Bone cancer survival rates can widely differ and is dependent on many variables that a universal figure that applies to all cases is simply not available. Each cancer case is unique so statistical data on bone cancer survival rate should not be seen as a definite determinant of surviving a specific cancer. How is a bone cancer survival rate determined? The number one basis for this is the staging of the primary cancer. Cancer stages in bone cancer are determined by the size of the tumor, its spread to the lymph nodes, and its metastatic status. Early cancer stages like stage 1 and stage 2 bone cancer are deemed highly treatable with many interventions available to patients. This is the same with the case of other cancers where early detection and diagnosis is the key to a better survival rate of bone cancer.
The survival rate for bone cancer is much lower when it is in its metastatic stage. This is usually identified with late stage 4 cancer which means that the cancer is spreading all over the body. At this level, the cancer is harder to contain and can often imply that the proper management of the disease is the remaining sensible course of action. This includes giving relief to the symptoms of the cancer such as pain and the repair of damaged bones due to the onslaught of the cancer.
The survival rate between a primary and secondary bone cancer differs a lot. To better understand this it is important for you to realize the nature of both cancers. Primary bone cancer is caused by mutated bone cells. The cancer in this case started within the structure of the bone itself. Secondary cancers in the bone on the other hand are those cancers that came from the other organs in the body such as the lung that eventually spread to the bones via the lymphatic system or through the blood stream. Cancer only spreads on its very last stages. A breast cancer metastasis to the bone has only a 15% survival rate. A primary bone cancer like in the case of chondrosarcoma has a relative 5 year survival rate of 80%, a very good rate compared to the rate of the metastasized breast cancer. The metastatic bone cancer survival rate is innately much lower because the cancer is aggressively spreading all over the body.
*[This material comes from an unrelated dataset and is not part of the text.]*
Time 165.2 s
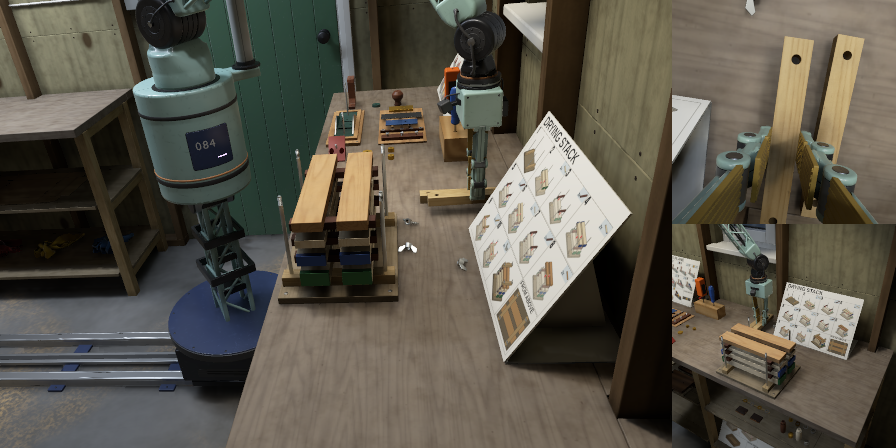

In the case of bone marrow cancer, the outlook can be more positive. Multiple myeloma or leukemia (general classifications of bone marrow cancer) is highly treatable and some types of these cancers are not as aggressive (some are even asymptomatic). Bone marrow cancer survival rate is very positive that some kids diagnosed with leukemia live long and productive lives with many of them reaching adulthood.
Prostate cancer metastasis to bone on the other hand has poorer prognosis than bone marrow cancer. Prostate cancer patients are expected to survive only a year after the disease’s spread to the bones is detected. Prostate bone cancer metastasis is a last stage prostate cancer that often spreads to the lungs and the bones. Treatment options for a spreading prostate cancer is very limited resulting to a 12-month median survival rate.
So to sum it up, 1- The survival rate of the bone cancer will depend on the actual extent of the cancer spread and on the responsiveness of the patient to medication and treatment. 2- The higher the patient’s bone cancer stage is, the lower the life expectancy for the patient it becomes.
Stage I: The cancer is localized
Stage II: It has spread to nearby regions
Stage III: It has metastasized to various parts of the body
Stage IV: The disease is out of control; it is present all over the body.
Obviously stage 4 bone cancer survival rate is much less.